In the second half of the 20th century, Western liberal nation-states have struggled with ethnic inclusion into their democracies of Asian and African migrants by painfully redefining their nationalism. In an ethnically diverse country like Nepal, where heterogeneous ethnicities have lived for centuries, mono-ethnic nationalism of language, dress, or culture can only be temporarily productive for the assertion of minority rights for marginalized groups but is never viable in the long run for either the nation-state or the federal areas. In this sense, cultural protection, preservation and empowerment of any one culture or its people either nationally or locally is not the same as mono-ethnic or mono-cultural nationalism, because mono-cultural nationalism implies preservation of oneself at the expense of others by imposing oneself and one’s culture on others.

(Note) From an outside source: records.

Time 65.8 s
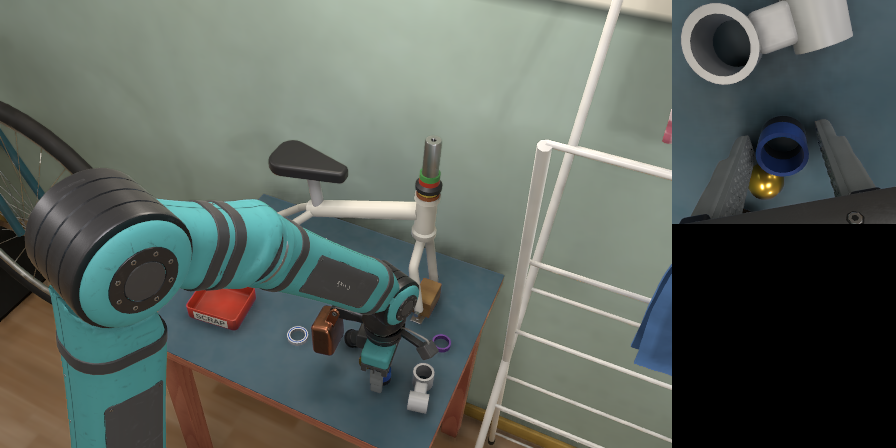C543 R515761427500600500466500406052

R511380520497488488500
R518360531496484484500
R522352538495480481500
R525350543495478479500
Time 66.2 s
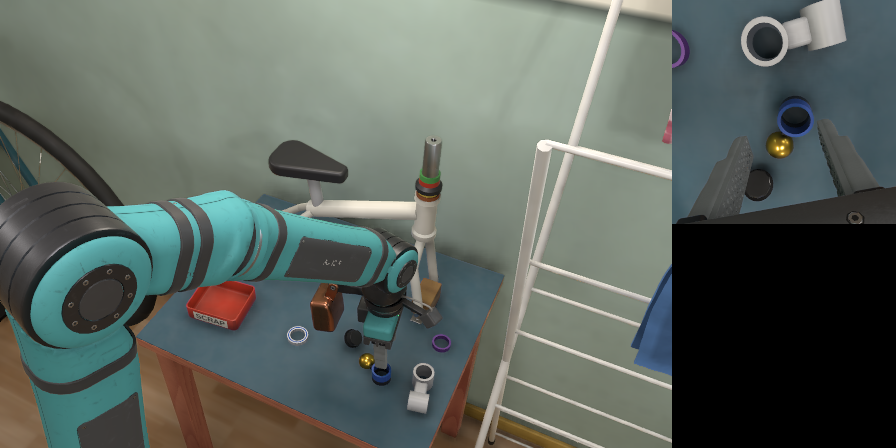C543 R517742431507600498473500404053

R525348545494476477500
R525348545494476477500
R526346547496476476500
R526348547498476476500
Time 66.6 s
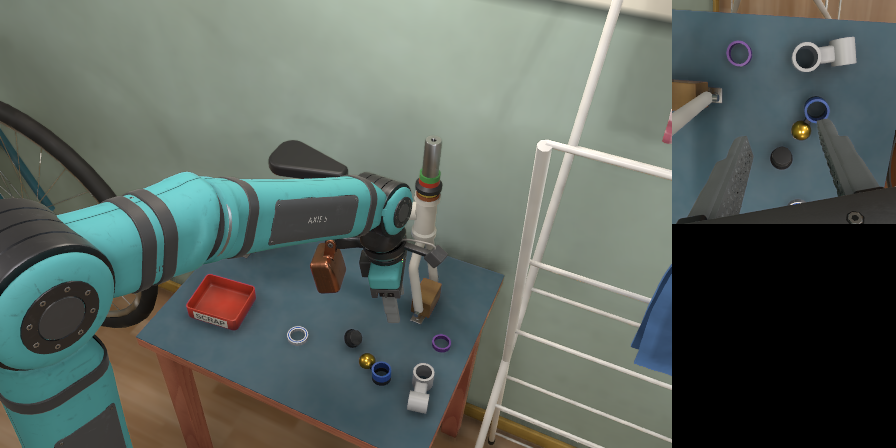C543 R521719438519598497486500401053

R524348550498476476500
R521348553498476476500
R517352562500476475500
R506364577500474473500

Nepali language in this sense becomes a complex case. It is like any other language used in Nepal and so cannot be one and only national language and subsume Nepal’s national identity because it is a language not only enshrined in India’s eighth schedule and spoken by about the same number of people as a mother tongue as in Nepal but also, as many ethnic activists claim, it used to be called Khas Bhasha. But because it has been in use for official purposes for so long, it can be a functional language if the Constituent Assembly, after debate and deliberation, decides to adopt it. Nepal does not need to make the same mistake that India did by adopting painfully and divisively Hindi as the national language. A multilingual nation can and should function in multiple languages if people have respect for each other and each other’s culture. If they do not have respect for each other and each other’s language and culture and feel either dominant or marginalized, they can cause violence for any strands of difference in others.

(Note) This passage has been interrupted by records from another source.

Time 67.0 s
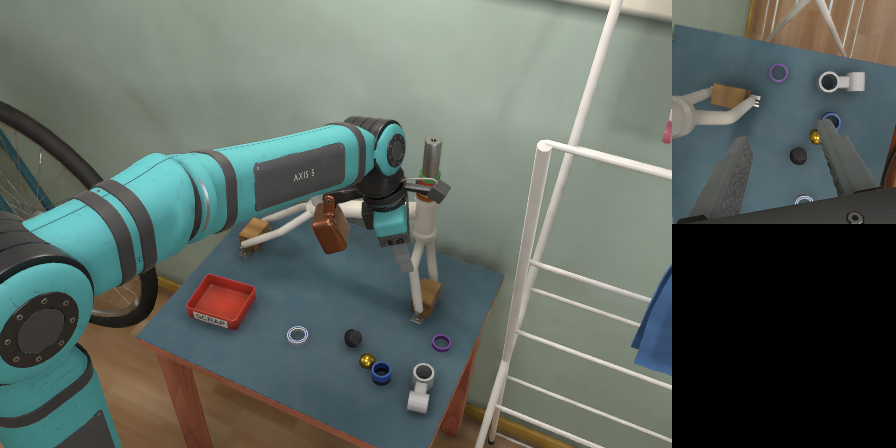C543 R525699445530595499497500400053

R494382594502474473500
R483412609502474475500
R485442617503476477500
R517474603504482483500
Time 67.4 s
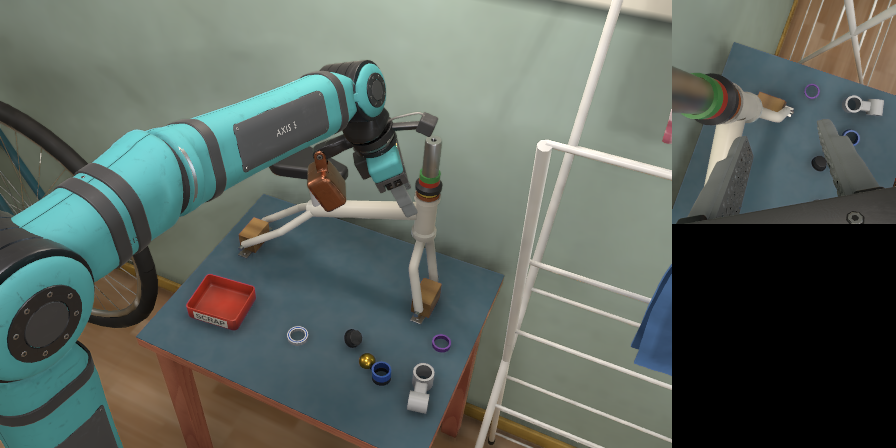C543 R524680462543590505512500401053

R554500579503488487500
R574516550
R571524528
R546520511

Many among those who have so far been the beneficiaries of Nepal’s hill high caste ideology have worked with other ethnic groups to usher Nepal to democracy and republicanism. Save for the Maoists, they may not have intended for the ethnic cauldron to come to full boil but credit must go to them as well for making ethnic politics possible. The rest of the hill high castes also need to understand and accept this paradigm shift in Nepal’s identity and sovereignty and, if not lead, join the change for a new Nepal in order to stake their claim for pluralism rather than ethnocentrism. And those who have felt dispossessed and discriminated need to understand that only within democracy have they been able to agitate freely, and even draw blood, for their cause, and only the survival of democracy can enable them to achieve their goal of ethnic rights and justice through dialogue, negotiations and at times agitations as legitimate means of asserting their demands. Even though violence has been often effective in advancing political agendas for many in Nepal, for violence to be effective it needs to know when to stop. Otherwise, violence will invite and produce unending cycle of violence and consume every positive gain made for democracy and inclusiveness. Examples are too numerous all over the world to include here. While a losing or disgruntled leader or group may continue to indulge in violence as a means to gain prominence, only dialogue and negotiation can ultimately bring empowerment for the marginalized groups. And, therefore, it is equally important for these marginalized groups to band together to turn the remaining violent groups into peaceful participants.